Sudarshan, M., Shih, S, et al. (2024).
arXiv.org
Abstract
The application of Large Language Models (LLMs) in healthcare is expanding rapidly, with one potential use case being the translation of formal medical re-ports into patient-legible equivalents. Currently, LLM outputs often need to be edited and evaluated by a human to ensure both factual accuracy and comprehensibility, and this is true for the above use case. We aim to minimize this step by proposing an agentic workflow with the Reflexion framework, which uses iterative self-reflection to correct outputs from an LLM. This pipeline was tested and compared to zero-shot prompting on 16 randomized radiology reports.

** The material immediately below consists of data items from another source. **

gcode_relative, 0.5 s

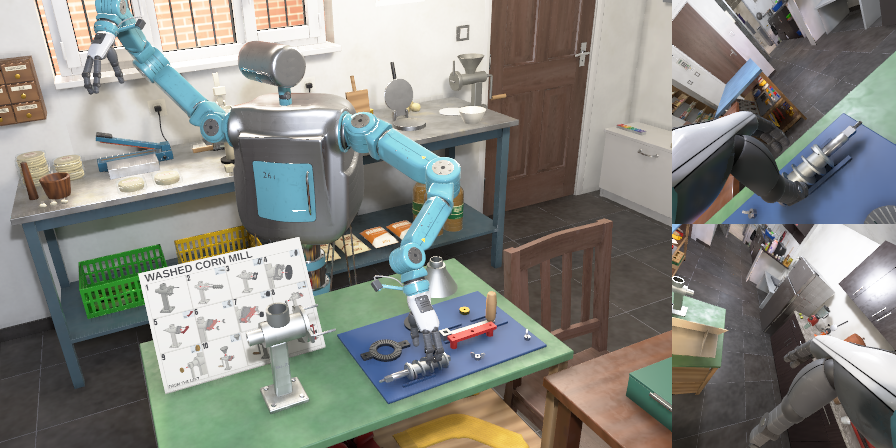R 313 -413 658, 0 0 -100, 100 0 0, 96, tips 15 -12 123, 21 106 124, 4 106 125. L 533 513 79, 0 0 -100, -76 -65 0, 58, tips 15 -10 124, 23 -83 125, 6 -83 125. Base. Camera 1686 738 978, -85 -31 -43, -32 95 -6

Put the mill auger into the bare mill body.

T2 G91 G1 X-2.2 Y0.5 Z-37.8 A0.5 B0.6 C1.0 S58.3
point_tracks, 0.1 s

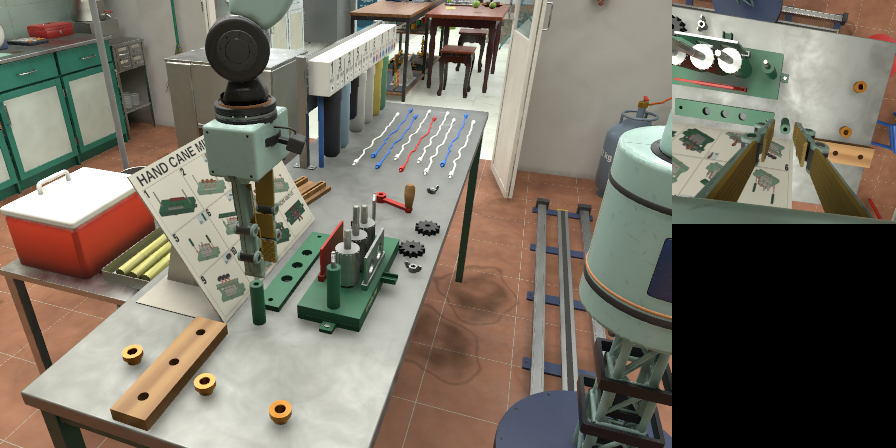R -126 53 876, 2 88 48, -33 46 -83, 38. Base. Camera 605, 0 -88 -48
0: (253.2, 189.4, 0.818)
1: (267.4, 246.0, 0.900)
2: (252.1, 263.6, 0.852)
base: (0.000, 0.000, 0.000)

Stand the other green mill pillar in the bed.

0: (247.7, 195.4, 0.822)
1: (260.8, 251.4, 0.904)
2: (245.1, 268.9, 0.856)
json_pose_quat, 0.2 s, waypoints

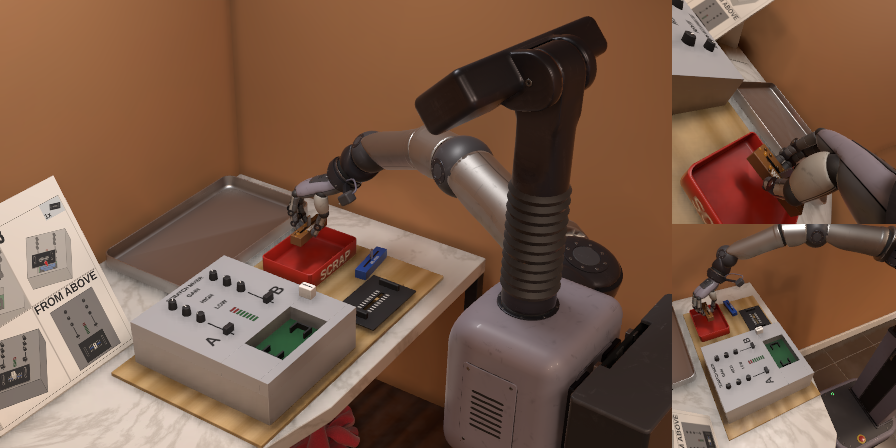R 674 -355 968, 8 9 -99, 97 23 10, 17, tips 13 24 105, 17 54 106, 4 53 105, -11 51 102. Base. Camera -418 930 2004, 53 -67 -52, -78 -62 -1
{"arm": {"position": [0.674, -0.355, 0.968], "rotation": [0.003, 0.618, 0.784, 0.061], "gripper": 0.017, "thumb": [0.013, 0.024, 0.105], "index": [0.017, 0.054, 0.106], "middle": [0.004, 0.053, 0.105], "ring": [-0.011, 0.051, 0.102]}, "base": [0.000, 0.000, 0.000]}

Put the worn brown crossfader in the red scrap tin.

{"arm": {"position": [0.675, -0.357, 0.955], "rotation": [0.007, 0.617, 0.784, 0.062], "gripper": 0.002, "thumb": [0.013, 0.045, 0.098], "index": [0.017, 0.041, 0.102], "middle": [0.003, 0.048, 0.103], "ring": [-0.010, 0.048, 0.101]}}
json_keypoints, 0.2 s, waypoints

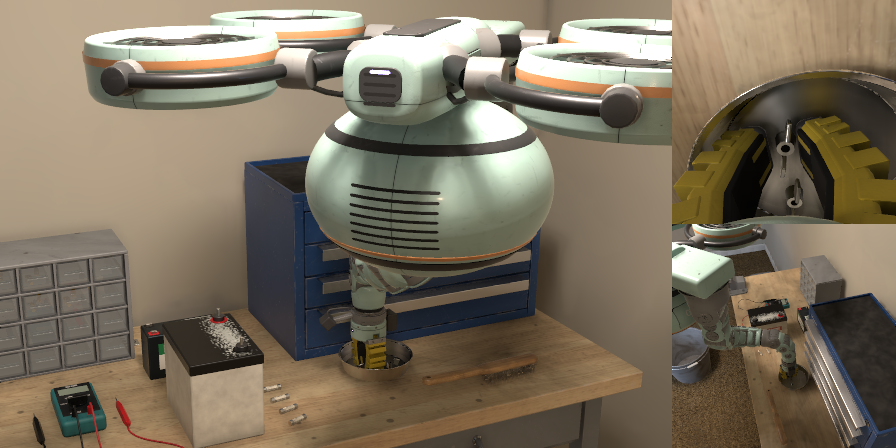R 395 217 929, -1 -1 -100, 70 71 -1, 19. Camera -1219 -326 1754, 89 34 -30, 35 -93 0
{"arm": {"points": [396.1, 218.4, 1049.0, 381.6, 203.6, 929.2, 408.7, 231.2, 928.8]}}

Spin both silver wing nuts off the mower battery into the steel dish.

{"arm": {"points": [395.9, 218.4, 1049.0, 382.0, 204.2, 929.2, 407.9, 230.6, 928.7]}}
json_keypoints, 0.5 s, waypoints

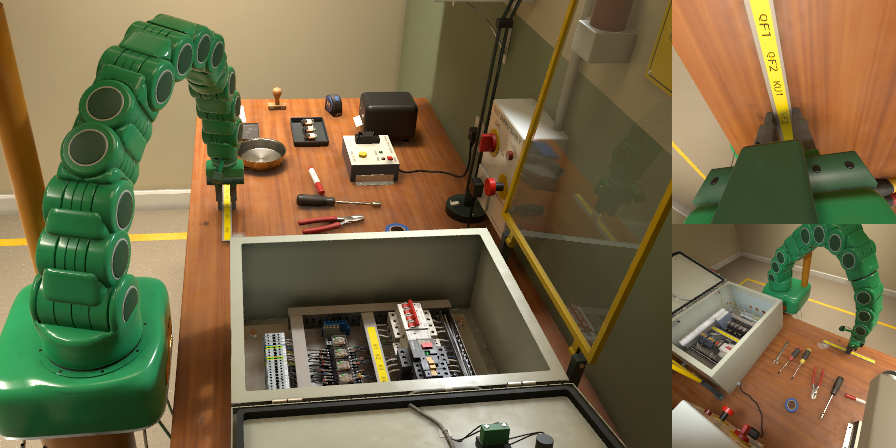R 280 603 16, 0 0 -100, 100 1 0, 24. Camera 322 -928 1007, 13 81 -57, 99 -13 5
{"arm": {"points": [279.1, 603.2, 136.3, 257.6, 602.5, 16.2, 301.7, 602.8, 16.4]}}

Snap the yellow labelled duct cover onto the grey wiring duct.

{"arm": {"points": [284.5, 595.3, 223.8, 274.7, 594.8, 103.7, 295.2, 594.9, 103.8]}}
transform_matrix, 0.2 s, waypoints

In our multi-agent approach, reports had an accuracy rate of 94.94% when looking at verification of ICD-10 codes, compared to zero-shot prompted reports, which had an accuracy rate of 68.23%. Additionally, 81.25% of the final reflected reports required no corrections for accuracy or readability, while only 25% of zero-shot prompted reports met these criteria without needing modifications. These results indicate that our approach presents a feasible method for communicating clinical findings to patients in a quick, efficient and coherent manner whilst also retaining medical accuracy. The codebase is available for viewing at http://github.com/ malavikhasudarshan/Multi-Agent-Patient-Letter-Generation.
Here are some thoughts:
The article focuses on using Large Language Models (LLMs) in healthcare to create patient-friendly versions of medical reports, specifically in the field of radiology. The authors present a new multi-agent workflow that aims to improve the accuracy and readability of these reports compared to traditional methods like zero-shot prompting. This workflow involves multiple steps: extracting ICD-10 codes from the original report, generating multiple patient-friendly reports, and using a reflection model to select the optimal version.
The study highlights the success of this multi-agent approach, demonstrating that it leads to higher accuracy in terms of including correct ICD-10 codes and produces reports that are more concise, structured, and formal compared to zero-shot prompting. The authors acknowledge that while their system significantly reduces the need for human review and editing, it doesn't completely eliminate it. The article emphasizes the importance of clear and accessible medical information for patients, especially as they increasingly gain access to their own records. The goal is to reduce patient anxiety and confusion, ultimately enhancing their understanding of their health conditions.